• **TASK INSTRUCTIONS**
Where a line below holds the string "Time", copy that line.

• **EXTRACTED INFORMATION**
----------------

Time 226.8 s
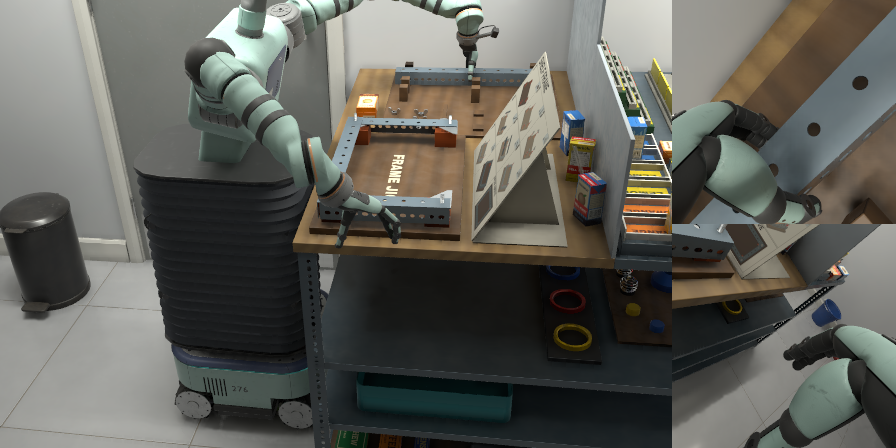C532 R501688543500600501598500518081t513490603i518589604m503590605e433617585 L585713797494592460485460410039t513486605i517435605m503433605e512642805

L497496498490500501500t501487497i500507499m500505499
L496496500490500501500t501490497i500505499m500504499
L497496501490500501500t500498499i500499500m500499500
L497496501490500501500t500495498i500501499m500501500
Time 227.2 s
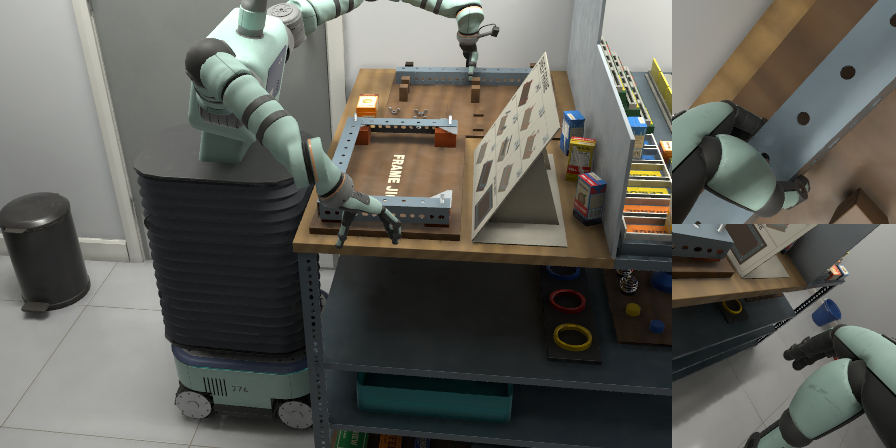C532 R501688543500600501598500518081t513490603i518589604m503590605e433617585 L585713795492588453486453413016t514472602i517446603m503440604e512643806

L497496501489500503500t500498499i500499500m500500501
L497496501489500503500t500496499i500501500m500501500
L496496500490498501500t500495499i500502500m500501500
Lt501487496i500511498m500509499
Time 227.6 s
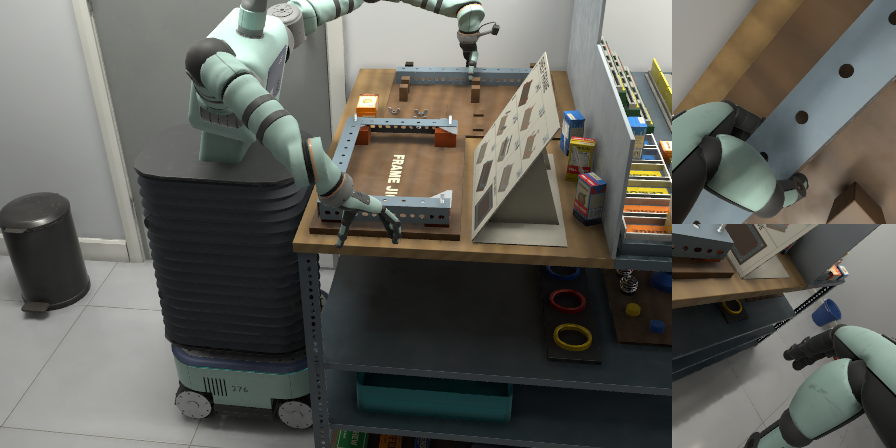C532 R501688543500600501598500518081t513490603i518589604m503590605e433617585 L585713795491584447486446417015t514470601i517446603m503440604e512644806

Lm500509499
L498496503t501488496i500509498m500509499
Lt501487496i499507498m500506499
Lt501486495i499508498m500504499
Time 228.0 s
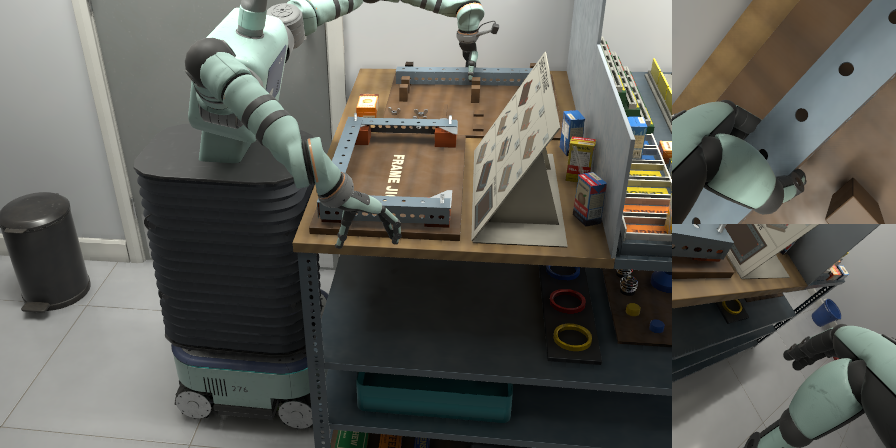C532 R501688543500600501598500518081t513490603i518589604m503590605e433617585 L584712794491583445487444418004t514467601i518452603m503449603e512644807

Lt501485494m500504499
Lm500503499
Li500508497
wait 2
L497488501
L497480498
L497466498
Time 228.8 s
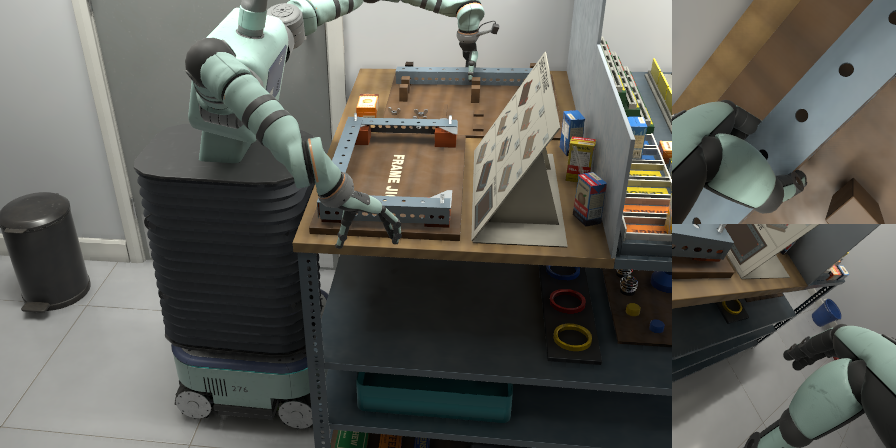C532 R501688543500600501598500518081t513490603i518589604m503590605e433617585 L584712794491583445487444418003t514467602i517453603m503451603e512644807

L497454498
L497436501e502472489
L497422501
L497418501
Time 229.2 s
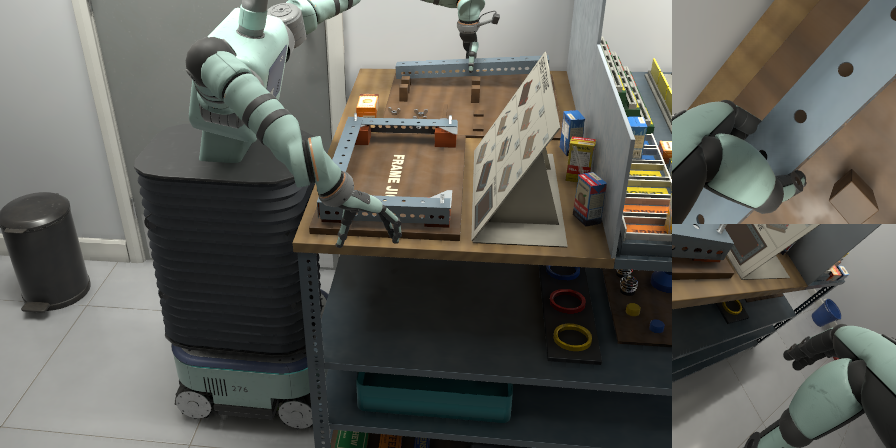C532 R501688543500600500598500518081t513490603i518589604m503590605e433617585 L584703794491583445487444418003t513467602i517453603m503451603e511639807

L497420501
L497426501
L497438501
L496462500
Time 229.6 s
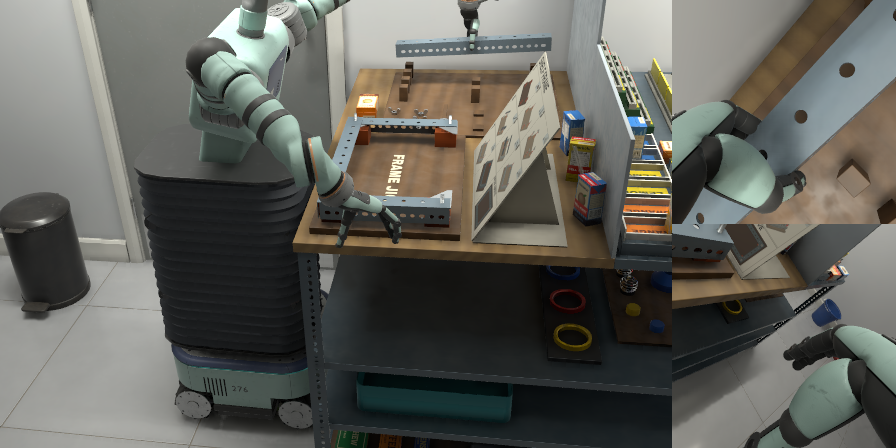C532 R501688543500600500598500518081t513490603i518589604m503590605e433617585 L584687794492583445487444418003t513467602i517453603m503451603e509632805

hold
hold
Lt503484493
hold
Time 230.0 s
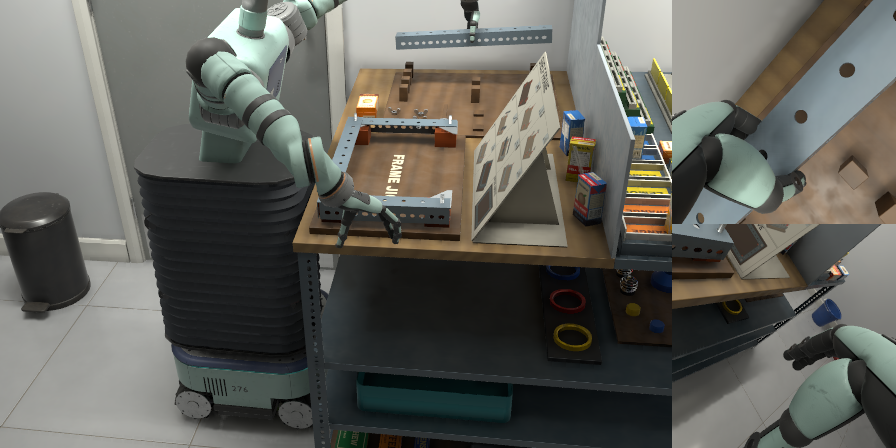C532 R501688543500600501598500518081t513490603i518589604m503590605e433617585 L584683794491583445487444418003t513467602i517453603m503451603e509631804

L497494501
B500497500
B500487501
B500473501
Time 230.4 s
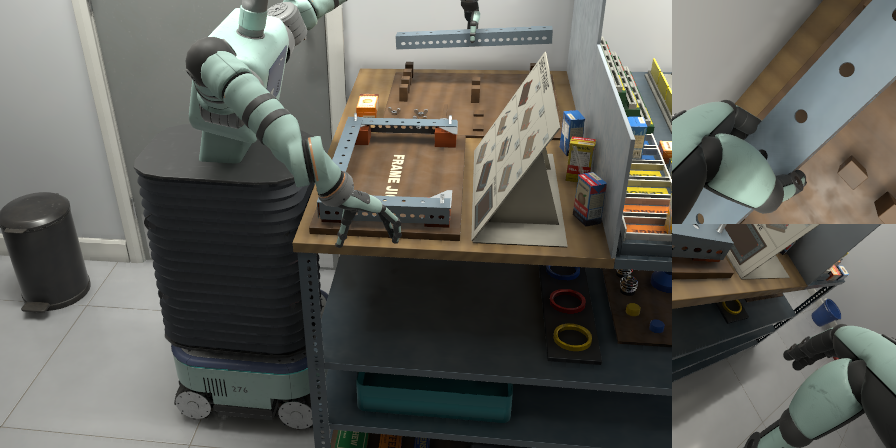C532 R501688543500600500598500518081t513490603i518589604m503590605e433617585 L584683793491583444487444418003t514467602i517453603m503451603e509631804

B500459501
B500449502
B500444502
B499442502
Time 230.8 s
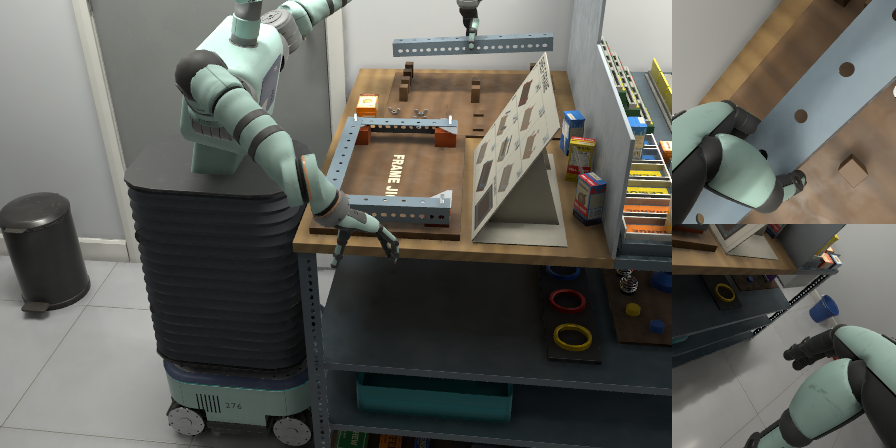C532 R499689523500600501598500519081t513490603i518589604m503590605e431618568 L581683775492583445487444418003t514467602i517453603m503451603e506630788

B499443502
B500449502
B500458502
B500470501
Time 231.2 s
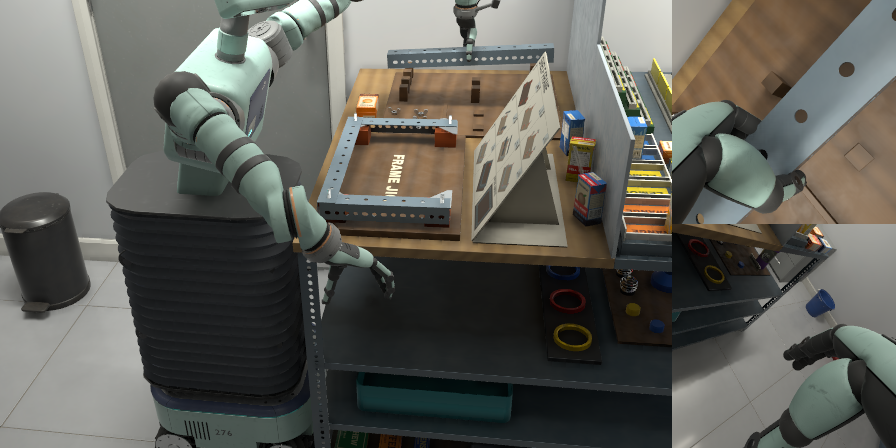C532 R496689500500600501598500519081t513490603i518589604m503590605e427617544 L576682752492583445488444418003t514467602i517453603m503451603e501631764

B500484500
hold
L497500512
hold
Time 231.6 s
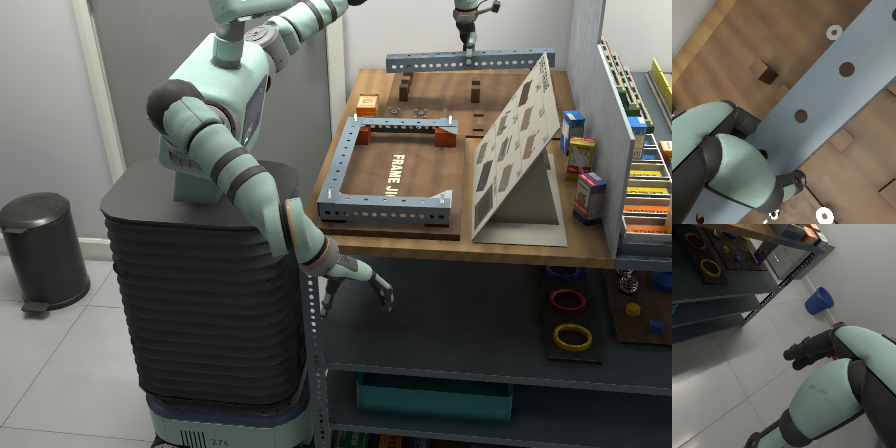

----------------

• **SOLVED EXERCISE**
Time 226.8 s
Time 227.2 s
Time 227.6 s
Time 228.0 s
Time 228.8 s
Time 229.2 s
Time 229.6 s
Time 230.0 s
Time 230.4 s
Time 230.8 s
Time 231.2 s
Time 231.6 s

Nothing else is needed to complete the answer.